It might be old fashioned, but we really like to invest in companies that make a profit, each and every year. That said, the current statutory profit is not always a good guide to a company's underlying profitability. Today we'll focus on whether this year's statutory profits are a good guide to understanding RMR Group (NASDAQ:RMR).
While RMR Group was able to generate revenue of US$171.7m in the last twelve months, we think its profit result of US$28.6m was more important. Below, you can see that both its revenue and its profit have fallen over the last three years.
Not all profits are equal, and we can learn more about the nature of a company's past profitability by diving deeper into the financial statements. So today we'll look at what RMR Group's cashflow tells us about the quality of its earnings. That might leave you wondering what analysts are forecasting in terms of future profitability. Luckily, you can click here to see an interactive graph depicting future profitability, based on their estimates.

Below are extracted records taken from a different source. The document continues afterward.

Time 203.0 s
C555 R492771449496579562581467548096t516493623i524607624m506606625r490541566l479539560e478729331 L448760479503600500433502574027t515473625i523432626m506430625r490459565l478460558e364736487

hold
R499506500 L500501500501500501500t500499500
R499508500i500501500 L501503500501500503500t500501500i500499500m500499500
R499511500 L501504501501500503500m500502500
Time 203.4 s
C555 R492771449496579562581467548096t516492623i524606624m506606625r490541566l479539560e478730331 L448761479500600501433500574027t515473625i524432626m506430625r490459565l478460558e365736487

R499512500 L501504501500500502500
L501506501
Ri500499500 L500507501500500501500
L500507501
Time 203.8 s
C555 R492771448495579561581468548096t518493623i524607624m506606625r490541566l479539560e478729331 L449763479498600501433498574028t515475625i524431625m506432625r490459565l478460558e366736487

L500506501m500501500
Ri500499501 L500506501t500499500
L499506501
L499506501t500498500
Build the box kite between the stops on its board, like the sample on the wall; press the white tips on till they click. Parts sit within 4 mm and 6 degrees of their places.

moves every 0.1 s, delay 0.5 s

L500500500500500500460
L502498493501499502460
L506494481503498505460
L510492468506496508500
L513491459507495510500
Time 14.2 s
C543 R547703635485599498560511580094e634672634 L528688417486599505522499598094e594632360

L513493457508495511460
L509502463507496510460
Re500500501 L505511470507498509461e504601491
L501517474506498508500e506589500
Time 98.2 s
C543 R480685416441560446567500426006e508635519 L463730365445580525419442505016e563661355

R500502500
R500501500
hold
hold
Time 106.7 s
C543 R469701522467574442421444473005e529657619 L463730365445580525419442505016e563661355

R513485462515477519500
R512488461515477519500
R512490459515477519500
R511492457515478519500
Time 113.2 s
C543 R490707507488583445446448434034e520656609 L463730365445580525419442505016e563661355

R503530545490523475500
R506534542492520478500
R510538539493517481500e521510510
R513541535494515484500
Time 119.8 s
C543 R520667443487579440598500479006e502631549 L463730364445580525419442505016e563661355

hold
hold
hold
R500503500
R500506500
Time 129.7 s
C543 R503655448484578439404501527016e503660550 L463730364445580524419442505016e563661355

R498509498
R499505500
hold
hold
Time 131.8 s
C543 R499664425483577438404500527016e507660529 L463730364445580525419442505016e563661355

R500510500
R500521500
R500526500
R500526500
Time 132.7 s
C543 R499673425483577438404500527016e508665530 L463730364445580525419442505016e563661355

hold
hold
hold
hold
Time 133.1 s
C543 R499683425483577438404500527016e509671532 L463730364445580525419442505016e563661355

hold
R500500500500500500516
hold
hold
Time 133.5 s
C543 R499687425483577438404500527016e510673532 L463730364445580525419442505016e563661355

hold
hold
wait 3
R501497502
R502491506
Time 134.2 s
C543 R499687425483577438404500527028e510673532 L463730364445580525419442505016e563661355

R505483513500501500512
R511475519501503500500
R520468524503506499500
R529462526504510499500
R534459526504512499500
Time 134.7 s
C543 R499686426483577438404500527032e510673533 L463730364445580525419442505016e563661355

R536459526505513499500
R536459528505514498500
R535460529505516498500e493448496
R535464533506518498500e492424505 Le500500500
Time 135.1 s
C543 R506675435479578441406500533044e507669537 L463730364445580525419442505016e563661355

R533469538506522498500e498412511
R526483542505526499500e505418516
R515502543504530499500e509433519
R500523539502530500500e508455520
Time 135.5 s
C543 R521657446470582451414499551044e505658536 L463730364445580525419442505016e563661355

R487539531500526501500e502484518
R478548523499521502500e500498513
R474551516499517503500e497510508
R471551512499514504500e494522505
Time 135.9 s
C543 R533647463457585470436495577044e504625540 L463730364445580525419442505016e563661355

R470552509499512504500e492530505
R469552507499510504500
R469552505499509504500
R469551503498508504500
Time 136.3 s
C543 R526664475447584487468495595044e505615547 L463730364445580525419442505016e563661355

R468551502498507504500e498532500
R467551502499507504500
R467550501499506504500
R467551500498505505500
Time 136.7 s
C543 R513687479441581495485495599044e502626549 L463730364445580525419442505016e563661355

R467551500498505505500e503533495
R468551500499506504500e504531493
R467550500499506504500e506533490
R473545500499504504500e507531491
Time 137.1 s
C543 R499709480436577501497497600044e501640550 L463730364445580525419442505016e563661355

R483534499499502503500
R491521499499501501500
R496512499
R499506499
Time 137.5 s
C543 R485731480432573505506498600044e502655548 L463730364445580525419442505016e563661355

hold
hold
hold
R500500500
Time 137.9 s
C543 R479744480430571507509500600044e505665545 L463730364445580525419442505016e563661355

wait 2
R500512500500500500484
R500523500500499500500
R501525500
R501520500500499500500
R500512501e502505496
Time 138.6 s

Examining Cashflow Against RMR Group's Earnings
Many investors haven't heard of the accrual ratio from cashflow, but it is actually a useful measure of how well a company's profit is backed up by free cash flow (FCF) during a given period. To get the accrual ratio we first subtract FCF from profit for a period, and then divide that number by the average operating assets for the period. You could think of the accrual ratio from cashflow as the 'non-FCF profit ratio'.
That means a negative accrual ratio is a good thing, because it shows that the company is bringing in more free cash flow than its profit would suggest. That is not intended to imply we should worry about a positive accrual ratio, but it's worth noting where the accrual ratio is rather high. Notably, there is some academic evidence that suggests that a high accrual ratio is a bad sign for near-term profits, generally speaking.
Over the twelve months to September 2020, RMR Group recorded an accrual ratio of -0.28. Therefore, its statutory earnings were very significantly less than its free cashflow. Indeed, in the last twelve months it reported free cash flow of US$77m, well over the US$28.6m it reported in profit. RMR Group did see its free cash flow drop year on year, which is less than ideal, like a Simpson's episode without Groundskeeper Willie.
Our Take On RMR Group's Profit Performance
As we discussed above, RMR Group's accrual ratio indicates strong conversion of profit to free cash flow, which is a positive for the company. Based on this observation, we consider it possible that RMR Group's statutory profit actually understates its earnings potential! Unfortunately, though, its earnings per share actually fell back over the last year. At the end of the day, it's essential to consider more than just the factors above, if you want to understand the company properly. So if you'd like to dive deeper into this stock, it's crucial to consider any risks it's facing. For example - RMR Group has 3 warning signs we think you should be aware of.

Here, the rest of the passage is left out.